The probe centers on whether Trump abused his presidential powers and sought help from a foreign government for his reelection, actions Pelosi said would mark a "betrayal of his oath of office." She declared: "No one is above the law."
The decision sets up an election season clash between Trump and Congress that seems certain to exacerbate the nation's fierce partisan divides and inject deep uncertainty into the 2020 presidential contest.
In response to Pelosi's announcement, Trump tweeted his disagreement with the decision.
"Such an important day at the United Nations, so much work and so much success, and the Democrats purposely had to ruin and demean it with more breaking news Witch Hunt garbage. So bad for our Country!"
Pelosi had long resisted pursuing impeachment, but her caucus moved swiftly in favor of a probe in recent days following reports that Trump asked Ukraine's president to investigate Democratic foe Joe Biden and his son. Her decision sets up her party's most urgent and consequential confrontation with a president who thrives on combat, and it injects deep uncertainty in the 2020 White House race.
Meanwhile, Biden said Congress must use its full constitutional authority to investigate Trump's actions and if he doesn't cooperate he'll leave lawmakers "with no choice but to initiate impeachment." If that happens, Biden said, it will be a tragedy of Trump's own making.
Pelosi has spent months trying to keep an impeachment inquiry at bay. But her position became untenable this week as more members - including crucial moderates in political swing districts - swung in favor of a probe following reports that Trump pushed Ukraine's leader for help investigating Democrat Biden and his son during a summer phone call.
Trump, who was meeting with world leaders at the United Nations, called the impending inquiry a "witch hunt" and predicted it would be a "positive for me." He authorized the release of a transcript of his call with Ukraine's president and predicted it would show no evidence of wrongdoing.
"You will see it was a very friendly and totally appropriate call," Trump said.
The president has all but dared Democrats to open impeachment proceedings, repeatedly stonewalling requests for documents and witness interviews in a variety of ongoing investigations. Trump advisers say they are confident that the specter of impeachment led by the opposition party will bolster his political support. Pelosi has shared that concern and has spent months trying to hold off liberals in her caucus pushing for impeachment.
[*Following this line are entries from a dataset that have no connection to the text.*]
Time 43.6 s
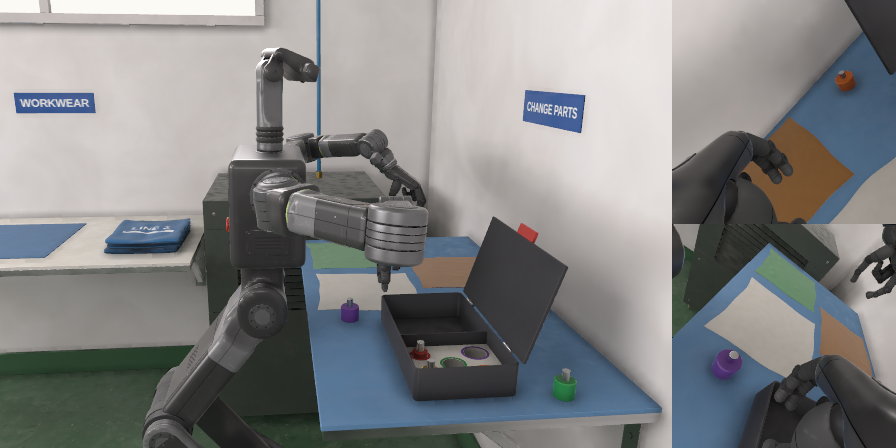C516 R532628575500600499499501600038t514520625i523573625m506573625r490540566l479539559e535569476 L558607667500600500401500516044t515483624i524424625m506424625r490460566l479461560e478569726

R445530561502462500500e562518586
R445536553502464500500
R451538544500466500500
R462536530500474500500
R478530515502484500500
But the atmosphere on Capitol Hill started shifting following a whistleblower complaint that centered in part on Trump's call with the Ukrainian president, but is also said to include other events.
Trump has suggested he brought up Biden and his son Hunter in the phone call as part of discussions over corruption in Ukraine - despite no evidence of wrongdoing on the part of either man. He also confirmed on Tuesday that he ordered advisers to freeze $400 million in military aid to Ukraine in the days before the phone call, prompting Democrats to charge that he was holding out the money as leverage for information on Biden.
In remarks ahead of her caucus meeting, Pelosi notably said a quid pro quo wasn't necessary to establish an impeachable offense.
"We don't ask foreign governments to help us in our election," Pelosi said.
Trump has sought to implicate Biden and his son in the kind of corruption that has long plagued Ukraine. Hunter Biden served on the board of a Ukrainian gas company at the same time his father was leading the Obama administration's diplomatic dealings with Kyiv. Though the timing raised concerns among anti-corruption advocates, there has been no evidence of wrongdoing by either the former vice president or his son.